Will it shock you to learn that Ma has other problematic papers on PubPeer? Luckily professor George is Britain’s highest research integrity authority. I wrote to him, and received on 13 May 2024 this reply:

I was approached on Friday with questions around figures in publications that I was an author on. There are established processes to investigate concerns of this nature, led by the institution at which the research was carried out. I have proactively sought to initiate the relevant investigations to ensure that the scientific record is accurate and any errors or wrong doing are identified and addressed. I will respond fully when I have had a chance (together with the university) to investigate this.

One of the UK research system’s strengths is having established processes that allow for this review so that we maintain an accurate and robust research record. Promoting and improving this system, and encouraging  more openness and transparency, is why I became involved in the UK Committee on Research Integrity.

I for one know already way in advance what this Imperial investigation will find. Or rather not find. If the UK research system has any established processes, then only for covering up research misconduct. Especially at Imperial College.

Imperial Piss-Take

“Having reviewed the Conflict of Interest disclosures made by Professor Frost, Professor Holmes and Dr Garcia-Perez, and having also reviewed additional information concerning their company, Melico, […] the College is satisfied that they have no undisclosed or unmanageable conflicts of interests” – Arts Bachelor (Honours)


Doubting Thomas

Thomas Südhof, the hounded Nobelist and Stanford professor of neuroscience, proved totally beratungsresistent, as we say in German. Meaning, you can present him with any amount of evidence, he will keep ignoring it and just shout at you. It is really embarrassing.

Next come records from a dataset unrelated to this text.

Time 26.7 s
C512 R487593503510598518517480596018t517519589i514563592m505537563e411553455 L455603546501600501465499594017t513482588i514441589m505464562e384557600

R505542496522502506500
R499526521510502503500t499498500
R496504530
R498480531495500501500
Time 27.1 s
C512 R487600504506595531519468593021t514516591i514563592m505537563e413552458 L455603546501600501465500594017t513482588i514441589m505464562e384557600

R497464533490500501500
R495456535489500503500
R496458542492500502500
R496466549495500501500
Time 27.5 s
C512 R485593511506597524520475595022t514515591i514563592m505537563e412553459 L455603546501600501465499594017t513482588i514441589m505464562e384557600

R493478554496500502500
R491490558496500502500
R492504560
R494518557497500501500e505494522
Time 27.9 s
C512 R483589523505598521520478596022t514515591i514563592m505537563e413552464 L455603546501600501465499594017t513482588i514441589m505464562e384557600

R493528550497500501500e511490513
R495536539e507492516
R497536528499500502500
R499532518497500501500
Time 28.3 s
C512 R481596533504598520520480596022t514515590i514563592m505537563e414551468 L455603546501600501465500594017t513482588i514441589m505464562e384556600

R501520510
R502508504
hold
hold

It was about a Cell Press paper briefly mentioned in this article:

Tom Südhof’s Verfolgte Unschuld

“The professional bloggers are now trying to turn this into a question of research integrity which is deeply misleading, and claim that they are doing this not for financial gain. Judge for yourself!” – Thomas Südhof, Nobel Prize laureate

This one:

Lulu Y. Chen, Man Jiang, Bo Zhang, Ozgun Gokce, Thomas C. Südhof Conditional Deletion of All Neurexins Defines Diversity of Essential Synaptic Organizer Functions for Neurexins Neuron (2017) doi: 10.1016/j.neuron.2017.04.011 

The PubPeer thread started with an admission by the first author and current UC Irvine group leader Lulu Y. Chen:

While analyzing my published papers, I discovered that I inadvertently duplicated a panel from Figure 2D into Figure S3A. This error occurred while assembling the final figure from a previous version of the manuscript & was due to a copy-paste mistake. I apologize on behalf of the group for this—it should not have happened. I am posting this finding preemptively & will issue an errata when I locate the original image.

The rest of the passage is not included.